Thursday, May 05, 2016

"There Have Always Been Fires. There Have Always Been Floods"

Right you are, Cap'n Sunni Ways. We've always had forest fires in Canada. Good of you to point that out.  Maybe you're more than a pretty face.

Only what you should have said or perhaps even noticed is how that's been changing since you grew out of Pampers. least as early as 1993, scientific papers were exploring the link between rising carbon dioxide in the atmosphere, global warming and longer Canadian fire seasons.

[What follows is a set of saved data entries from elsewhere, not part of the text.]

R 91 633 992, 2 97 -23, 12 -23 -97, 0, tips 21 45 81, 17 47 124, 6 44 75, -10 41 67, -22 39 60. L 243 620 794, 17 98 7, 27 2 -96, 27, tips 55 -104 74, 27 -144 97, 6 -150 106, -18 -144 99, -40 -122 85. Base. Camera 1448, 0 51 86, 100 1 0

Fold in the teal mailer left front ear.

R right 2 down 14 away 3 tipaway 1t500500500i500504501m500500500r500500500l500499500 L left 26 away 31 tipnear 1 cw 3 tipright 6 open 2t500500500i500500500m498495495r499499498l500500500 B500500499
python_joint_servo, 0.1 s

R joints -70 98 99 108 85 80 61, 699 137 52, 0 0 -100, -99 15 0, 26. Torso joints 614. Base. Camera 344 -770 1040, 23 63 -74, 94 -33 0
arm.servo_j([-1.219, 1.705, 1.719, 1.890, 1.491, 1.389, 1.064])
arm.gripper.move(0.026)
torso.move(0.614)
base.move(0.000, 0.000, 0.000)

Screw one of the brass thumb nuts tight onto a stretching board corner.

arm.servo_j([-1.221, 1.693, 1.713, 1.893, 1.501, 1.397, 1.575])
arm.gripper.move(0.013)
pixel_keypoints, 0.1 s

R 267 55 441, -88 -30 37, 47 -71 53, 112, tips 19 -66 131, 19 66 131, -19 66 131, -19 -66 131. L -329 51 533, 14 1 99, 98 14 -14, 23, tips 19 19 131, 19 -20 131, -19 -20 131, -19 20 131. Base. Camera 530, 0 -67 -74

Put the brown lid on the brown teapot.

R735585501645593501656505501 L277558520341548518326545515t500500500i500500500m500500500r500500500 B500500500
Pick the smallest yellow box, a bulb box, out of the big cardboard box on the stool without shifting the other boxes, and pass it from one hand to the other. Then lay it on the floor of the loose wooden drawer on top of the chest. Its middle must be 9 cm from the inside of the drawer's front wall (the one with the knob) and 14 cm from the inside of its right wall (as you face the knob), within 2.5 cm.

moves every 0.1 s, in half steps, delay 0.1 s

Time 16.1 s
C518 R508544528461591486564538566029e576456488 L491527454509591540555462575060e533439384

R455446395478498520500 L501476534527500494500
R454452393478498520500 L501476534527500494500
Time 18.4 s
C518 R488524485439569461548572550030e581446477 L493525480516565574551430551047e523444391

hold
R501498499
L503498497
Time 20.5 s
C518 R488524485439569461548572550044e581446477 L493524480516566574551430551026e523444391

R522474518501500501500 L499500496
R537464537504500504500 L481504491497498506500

It's a global phenomenon. A 2015 study in the journal Nature Communications found that between 1979 and 2013 the fire season has lengthened for more than a quarter of the planet's surface vegetation. In South America, the fire season has increased by an average 33 days. Globally, CO2 from wildfires can amount to more than half of all emissions from burning fossil fuels.

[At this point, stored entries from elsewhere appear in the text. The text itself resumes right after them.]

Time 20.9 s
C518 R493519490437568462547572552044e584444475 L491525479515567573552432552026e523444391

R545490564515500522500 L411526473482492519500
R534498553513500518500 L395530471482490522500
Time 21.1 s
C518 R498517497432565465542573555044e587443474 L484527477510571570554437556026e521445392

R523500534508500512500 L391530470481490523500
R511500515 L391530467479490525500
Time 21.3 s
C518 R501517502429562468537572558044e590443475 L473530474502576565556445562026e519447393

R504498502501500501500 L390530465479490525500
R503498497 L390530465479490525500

Alberta's wildfire season used to start at the beginning of April. Now it begins March 1.

"This is a foretaste of things to come," Mike Flannigan, professor of wildland fire at the University of Alberta, said in an interview Wednesday.

Looking at the annual Canadian fire data shows a series of spikes in area burned, said Flannigan. But using 10-year averages, he said, reveals that about one million hectares of forest burned annually in the early 1970s, a number that's now averaging well over two million hectares.

The three essential elements of wildfires are fuel, ignition sources and weather — with dry, hot weather impacting the quality of the fuel and both the sources and ease of ignition.

Sure, Junior, there have always been fires. Only they're a lot worse now than they used to be and it's your job to know the difference and do something about it. They're worse now - more frequent, bigger, more destructive - and there's worse to come, a lot worse.

Now stop looking like the deer caught in the headlights and deal with this.